The "canna-business" is booming, in case you haven't noticed. After generating a whopping $10.9 billion in legal sales last year in licensed stores, the newest "State of the Legal Cannabis Markets" report from the duo of Arcview Market Research and BDS Analytics projects that worldwide sales will top $40 billion by 2024, which is good enough for a more than 24% compound annual growth rate.

Interestingly enough, though, this rapid growth rate hasn't exactly led to pot stocks seeing green. There are just a small handful of cannabis stocks currently profitable on an operating basis, without the aid of fair-value adjustments and one-time benefits. Also interesting is the fact that what few profitable marijuana stocks do exist are located in, or focused on, the United States.

That raises the question: What Canadian pot stock will be the first to deliver profits on a recurring basis without the need for one-time benefits?

The shadow of a dollar sign being cast atop a large pile of cannabis leaves.

Image source: Getty Images.

It won't be these four popular pot stocks

Perhaps the easiest thing to do is remove the Canadian marijuana growers that we absolutely know won't be the answer, such as Canopy Growth (CGC), Aurora Cannabis (ACB -2.22%), Cronos Group (CRON -4.48%), and Tilray (TLRY).

Both Canopy Growth and Aurora Cannabis have been clear that their intentions are to lay the infrastructure for North American and global expansion. This means plenty of acquisitions and an abundance of spending to handle all aspects of branding, portfolio diversification, and international expansion. After reporting a loss of 670 million Canadian dollars in fiscal 2019, Canopy Growth's chances at profitability in 2020 are pretty slim. Likewise, Aurora Cannabis' chances of generating recurring profits continue to shrink with each costly acquisition, and given Canada's near-term supply issues.

As for Cronos Group and Tilray, a lack of production and/or a meandering strategy will likely keep both companies running in the red. Although Cronos Group is focusing on substantially higher margin derivatives production, it's going to take some time for the company to ramp up global production. That means losses are likely in the near term.

Meanwhile, Tilray's strategy completely shifted in mid-March, according to CEO Brendan Kennedy. Having been forced to purchase wholesale cannabis to make good on its supply agreements, thereby crushing its own margins, it'll be about a year before Tilray's focus on the U.S. and Europe gives it any chance at recurring profitability.

Flowering cannabis plants in an indoor grow room with special lighting and ventilation.

Image source: Getty Images.

The Canadian cannabis stock with the best chance at recurring profitability is...

Although costs are likely to be high for all growers over the next couple of quarters as they look to diversify their production and combat supply chain issues that'll likely take many quarters to resolve in Canada, the most likely of all major marijuana growers in Canada to be profitable on a recurring basis is.... OrganiGram Holdings (OGI -1.70%).

OrganiGram has a number of factors working in its favor that give it a leg up on its competition in terms of reaching recurring profitability first.

To begin with, unlike many of its peers, OrganIGram is working on just a single grow facility. Compare that to Canopy Growth or Aurora Cannabis, which have a respective 10 and 15 grow farms in their portfolios.
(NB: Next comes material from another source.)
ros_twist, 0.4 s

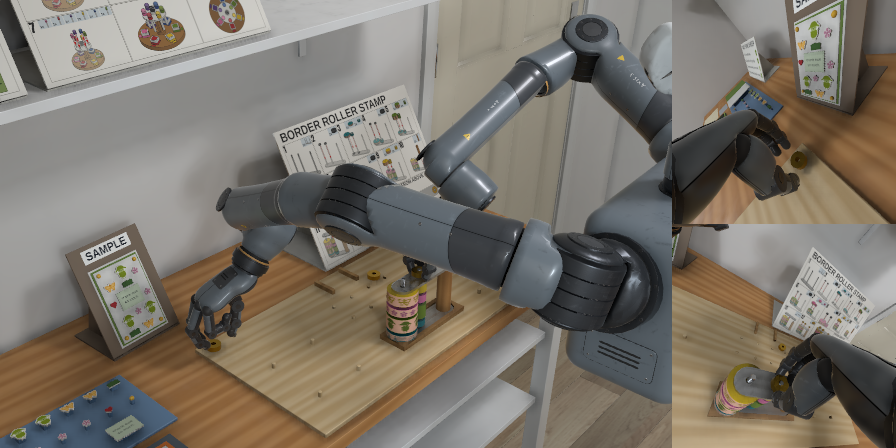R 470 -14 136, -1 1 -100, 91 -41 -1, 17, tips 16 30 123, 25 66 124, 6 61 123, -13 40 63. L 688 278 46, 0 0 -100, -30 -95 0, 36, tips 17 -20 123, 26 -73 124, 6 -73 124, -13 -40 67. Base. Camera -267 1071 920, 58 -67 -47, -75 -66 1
By focusing on a single campus in Moncton, New Brunswick, OrganiGram is able to minimize its shipping and transportation costs, which can add up over time, as well as keep its labor costs reasonably low.

OrganiGram is also able to keep expenses down within its Moncton campus. When grow-room construction is complete by the end of the year, the company will be capable of 113,000 kilos of annual run-rate production, but will only be devoting about 490,000 square feet of space to yield this output. That's better than 230 grams per square foot, which looks to be more than double the industry average at peak capacity. OrganiGram is achieving such figures by utilizing three growing tiers in its cultivation rooms, thereby maximizing its licensed space.

A cannabis leaf lying with the outline of the Canadian flag's red maple leaf, with rolled joints and a cannabis bud next to the flag.

Image source: Getty Images.

Perhaps it's also worth noting at this point that OrganiGram is one of four weed growers that has signed a supply deal with all of Canada's provinces, along with Canopy Growth, Aphria, and CannTrust Holdings. Even though it's unclear just how much marijuana OrganiGram is providing to these provinces, these supply deals are, nevertheless, an important means of generating guaranteed quarterly cash flow.

Last, but not least, OrganiGram plans to focus on high-margin derivative products, like many of its peers. A recently announced phase 5 expansion at Moncton will feature added extraction capacity, which adds onto the company's multiyear agreement with Valens GroWorks, which allows Valens to supply OrganiGram with distillates and cannabinoids for derivative production. 

Obviously, there are no guarantees here that OrganiGram will beat its peers to recurring profitability given the nature of the industry and its rapidly changing variables. However, OrganiGram looks to have the low-cost structure and high-yield production capable of one-upping its much larger competitors and reaching recurring profitability before any other Canadian pot stock.